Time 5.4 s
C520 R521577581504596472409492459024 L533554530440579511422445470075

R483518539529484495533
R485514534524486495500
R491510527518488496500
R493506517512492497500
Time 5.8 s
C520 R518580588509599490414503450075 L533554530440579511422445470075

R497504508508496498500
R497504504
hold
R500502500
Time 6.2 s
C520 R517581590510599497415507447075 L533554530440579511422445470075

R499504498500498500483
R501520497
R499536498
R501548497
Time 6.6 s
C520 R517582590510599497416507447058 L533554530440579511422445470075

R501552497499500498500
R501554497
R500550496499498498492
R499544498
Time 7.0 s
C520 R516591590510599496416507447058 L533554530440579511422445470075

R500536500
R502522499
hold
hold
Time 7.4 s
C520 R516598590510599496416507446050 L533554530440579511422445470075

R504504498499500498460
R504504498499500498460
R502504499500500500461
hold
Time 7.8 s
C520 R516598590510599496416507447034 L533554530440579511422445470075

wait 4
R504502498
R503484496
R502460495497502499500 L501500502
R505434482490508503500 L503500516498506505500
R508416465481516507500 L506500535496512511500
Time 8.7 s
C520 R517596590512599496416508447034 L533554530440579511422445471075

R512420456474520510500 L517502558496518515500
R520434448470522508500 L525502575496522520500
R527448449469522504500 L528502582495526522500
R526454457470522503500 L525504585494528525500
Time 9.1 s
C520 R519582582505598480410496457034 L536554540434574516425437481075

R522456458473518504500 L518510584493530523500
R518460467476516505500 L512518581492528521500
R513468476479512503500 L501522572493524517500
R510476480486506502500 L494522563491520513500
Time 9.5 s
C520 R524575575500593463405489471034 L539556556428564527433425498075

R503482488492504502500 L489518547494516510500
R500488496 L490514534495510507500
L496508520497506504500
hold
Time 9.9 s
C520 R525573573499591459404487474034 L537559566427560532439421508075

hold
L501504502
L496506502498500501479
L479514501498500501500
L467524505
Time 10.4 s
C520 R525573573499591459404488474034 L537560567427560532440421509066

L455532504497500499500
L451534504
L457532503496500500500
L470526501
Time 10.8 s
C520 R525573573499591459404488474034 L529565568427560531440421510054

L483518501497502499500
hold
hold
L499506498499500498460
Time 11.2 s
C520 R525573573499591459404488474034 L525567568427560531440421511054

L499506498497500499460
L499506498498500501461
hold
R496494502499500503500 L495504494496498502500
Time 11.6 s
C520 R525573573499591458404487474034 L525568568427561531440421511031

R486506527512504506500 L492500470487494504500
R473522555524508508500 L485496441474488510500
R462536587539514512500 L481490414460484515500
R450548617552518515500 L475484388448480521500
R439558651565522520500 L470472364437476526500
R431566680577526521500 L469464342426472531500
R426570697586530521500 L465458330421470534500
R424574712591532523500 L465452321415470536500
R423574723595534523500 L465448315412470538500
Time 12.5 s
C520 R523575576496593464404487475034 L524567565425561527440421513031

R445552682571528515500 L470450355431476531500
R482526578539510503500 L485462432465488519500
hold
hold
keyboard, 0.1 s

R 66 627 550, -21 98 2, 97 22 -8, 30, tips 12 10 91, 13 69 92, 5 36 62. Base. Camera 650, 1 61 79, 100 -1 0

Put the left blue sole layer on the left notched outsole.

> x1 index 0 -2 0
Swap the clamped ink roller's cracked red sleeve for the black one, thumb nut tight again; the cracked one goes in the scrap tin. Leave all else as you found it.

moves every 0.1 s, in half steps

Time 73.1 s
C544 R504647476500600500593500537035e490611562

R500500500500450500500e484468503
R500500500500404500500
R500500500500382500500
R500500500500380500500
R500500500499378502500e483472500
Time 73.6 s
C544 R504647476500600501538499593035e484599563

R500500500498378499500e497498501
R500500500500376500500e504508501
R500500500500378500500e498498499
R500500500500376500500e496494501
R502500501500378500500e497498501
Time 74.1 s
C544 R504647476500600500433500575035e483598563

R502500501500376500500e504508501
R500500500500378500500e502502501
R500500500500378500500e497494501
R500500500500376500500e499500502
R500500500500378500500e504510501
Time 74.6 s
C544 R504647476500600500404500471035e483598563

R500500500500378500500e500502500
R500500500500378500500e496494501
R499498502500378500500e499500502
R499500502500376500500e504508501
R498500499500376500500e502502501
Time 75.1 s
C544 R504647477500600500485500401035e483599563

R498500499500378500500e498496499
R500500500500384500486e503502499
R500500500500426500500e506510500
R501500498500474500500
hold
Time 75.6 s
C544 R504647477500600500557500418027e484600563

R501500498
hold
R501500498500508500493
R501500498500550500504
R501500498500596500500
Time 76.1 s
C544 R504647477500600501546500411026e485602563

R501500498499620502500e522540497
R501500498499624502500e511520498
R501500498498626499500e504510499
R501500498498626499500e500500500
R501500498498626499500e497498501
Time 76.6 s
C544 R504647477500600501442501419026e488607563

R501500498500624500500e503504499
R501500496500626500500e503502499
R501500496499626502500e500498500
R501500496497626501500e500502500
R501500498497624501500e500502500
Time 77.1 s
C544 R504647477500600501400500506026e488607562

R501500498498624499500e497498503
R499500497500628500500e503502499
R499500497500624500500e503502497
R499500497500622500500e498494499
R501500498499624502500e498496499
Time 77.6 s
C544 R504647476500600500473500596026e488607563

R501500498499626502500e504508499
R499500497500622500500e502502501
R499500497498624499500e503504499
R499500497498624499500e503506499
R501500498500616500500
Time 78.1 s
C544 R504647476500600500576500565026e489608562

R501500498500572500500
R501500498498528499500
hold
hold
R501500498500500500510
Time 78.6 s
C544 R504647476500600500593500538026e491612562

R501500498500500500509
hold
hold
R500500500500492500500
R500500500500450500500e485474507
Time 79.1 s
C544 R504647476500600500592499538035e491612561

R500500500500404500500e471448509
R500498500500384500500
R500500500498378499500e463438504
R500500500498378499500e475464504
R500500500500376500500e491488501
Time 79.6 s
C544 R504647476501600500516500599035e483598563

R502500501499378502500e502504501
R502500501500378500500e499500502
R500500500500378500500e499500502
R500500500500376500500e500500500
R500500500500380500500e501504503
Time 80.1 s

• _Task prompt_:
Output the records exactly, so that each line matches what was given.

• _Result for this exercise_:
Time 5.4 s
C520 R521577581504596472409492459024 L533554530440579511422445470075

R483518539529484495533
R485514534524486495500
R491510527518488496500
R493506517512492497500
Time 5.8 s
C520 R518580588509599490414503450075 L533554530440579511422445470075

R497504508508496498500
R497504504
hold
R500502500
Time 6.2 s
C520 R517581590510599497415507447075 L533554530440579511422445470075

R499504498500498500483
R501520497
R499536498
R501548497
Time 6.6 s
C520 R517582590510599497416507447058 L533554530440579511422445470075

R501552497499500498500
R501554497
R500550496499498498492
R499544498
Time 7.0 s
C520 R516591590510599496416507447058 L533554530440579511422445470075

R500536500
R502522499
hold
hold
Time 7.4 s
C520 R516598590510599496416507446050 L533554530440579511422445470075

R504504498499500498460
R504504498499500498460
R502504499500500500461
hold
Time 7.8 s
C520 R516598590510599496416507447034 L533554530440579511422445470075

wait 4
R504502498
R503484496
R502460495497502499500 L501500502
R505434482490508503500 L503500516498506505500
R508416465481516507500 L506500535496512511500
Time 8.7 s
C520 R517596590512599496416508447034 L533554530440579511422445471075

R512420456474520510500 L517502558496518515500
R520434448470522508500 L525502575496522520500
R527448449469522504500 L528502582495526522500
R526454457470522503500 L525504585494528525500
Time 9.1 s
C520 R519582582505598480410496457034 L536554540434574516425437481075

R522456458473518504500 L518510584493530523500
R518460467476516505500 L512518581492528521500
R513468476479512503500 L501522572493524517500
R510476480486506502500 L494522563491520513500
Time 9.5 s
C520 R524575575500593463405489471034 L539556556428564527433425498075

R503482488492504502500 L489518547494516510500
R500488496 L490514534495510507500
L496508520497506504500
hold
Time 9.9 s
C520 R525573573499591459404487474034 L537559566427560532439421508075

hold
L501504502
L496506502498500501479
L479514501498500501500
L467524505
Time 10.4 s
C520 R525573573499591459404488474034 L537560567427560532440421509066

L455532504497500499500
L451534504
L457532503496500500500
L470526501
Time 10.8 s
C520 R525573573499591459404488474034 L529565568427560531440421510054

L483518501497502499500
hold
hold
L499506498499500498460
Time 11.2 s
C520 R525573573499591459404488474034 L525567568427560531440421511054

L499506498497500499460
L499506498498500501461
hold
R496494502499500503500 L495504494496498502500
Time 11.6 s
C520 R525573573499591458404487474034 L525568568427561531440421511031

R486506527512504506500 L492500470487494504500
R473522555524508508500 L485496441474488510500
R462536587539514512500 L481490414460484515500
R450548617552518515500 L475484388448480521500
R439558651565522520500 L470472364437476526500
R431566680577526521500 L469464342426472531500
R426570697586530521500 L465458330421470534500
R424574712591532523500 L465452321415470536500
R423574723595534523500 L465448315412470538500
Time 12.5 s
C520 R523575576496593464404487475034 L524567565425561527440421513031

R445552682571528515500 L470450355431476531500
R482526578539510503500 L485462432465488519500
hold
hold
keyboard, 0.1 s

R 66 627 550, -21 98 2, 97 22 -8, 30, tips 12 10 91, 13 69 92, 5 36 62. Base. Camera 650, 1 61 79, 100 -1 0

Put the left blue sole layer on the left notched outsole.

> x1 index 0 -2 0
Swap the clamped ink roller's cracked red sleeve for the black one, thumb nut tight again; the cracked one goes in the scrap tin. Leave all else as you found it.

moves every 0.1 s, in half steps

Time 73.1 s
C544 R504647476500600500593500537035e490611562

R500500500500450500500e484468503
R500500500500404500500
R500500500500382500500
R500500500500380500500
R500500500499378502500e483472500
Time 73.6 s
C544 R504647476500600501538499593035e484599563

R500500500498378499500e497498501
R500500500500376500500e504508501
R500500500500378500500e498498499
R500500500500376500500e496494501
R502500501500378500500e497498501
Time 74.1 s
C544 R504647476500600500433500575035e483598563

R502500501500376500500e504508501
R500500500500378500500e502502501
R500500500500378500500e497494501
R500500500500376500500e499500502
R500500500500378500500e504510501
Time 74.6 s
C544 R504647476500600500404500471035e483598563

R500500500500378500500e500502500
R500500500500378500500e496494501
R499498502500378500500e499500502
R499500502500376500500e504508501
R498500499500376500500e502502501
Time 75.1 s
C544 R504647477500600500485500401035e483599563

R498500499500378500500e498496499
R500500500500384500486e503502499
R500500500500426500500e506510500
R501500498500474500500
hold
Time 75.6 s
C544 R504647477500600500557500418027e484600563

R501500498
hold
R501500498500508500493
R501500498500550500504
R501500498500596500500
Time 76.1 s
C544 R504647477500600501546500411026e485602563

R501500498499620502500e522540497
R501500498499624502500e511520498
R501500498498626499500e504510499
R501500498498626499500e500500500
R501500498498626499500e497498501
Time 76.6 s
C544 R504647477500600501442501419026e488607563

R501500498500624500500e503504499
R501500496500626500500e503502499
R501500496499626502500e500498500
R501500496497626501500e500502500
R501500498497624501500e500502500
Time 77.1 s
C544 R504647477500600501400500506026e488607562

R501500498498624499500e497498503
R499500497500628500500e503502499
R499500497500624500500e503502497
R499500497500622500500e498494499
R501500498499624502500e498496499
Time 77.6 s
C544 R504647476500600500473500596026e488607563

R501500498499626502500e504508499
R499500497500622500500e502502501
R499500497498624499500e503504499
R499500497498624499500e503506499
R501500498500616500500
Time 78.1 s
C544 R504647476500600500576500565026e489608562

R501500498500572500500
R501500498498528499500
hold
hold
R501500498500500500510
Time 78.6 s
C544 R504647476500600500593500538026e491612562

R501500498500500500509
hold
hold
R500500500500492500500
R500500500500450500500e485474507
Time 79.1 s
C544 R504647476500600500592499538035e491612561

R500500500500404500500e471448509
R500498500500384500500
R500500500498378499500e463438504
R500500500498378499500e475464504
R500500500500376500500e491488501
Time 79.6 s
C544 R504647476501600500516500599035e483598563

R502500501499378502500e502504501
R502500501500378500500e499500502
R500500500500378500500e499500502
R500500500500376500500e500500500
R500500500500380500500e501504503
Time 80.1 s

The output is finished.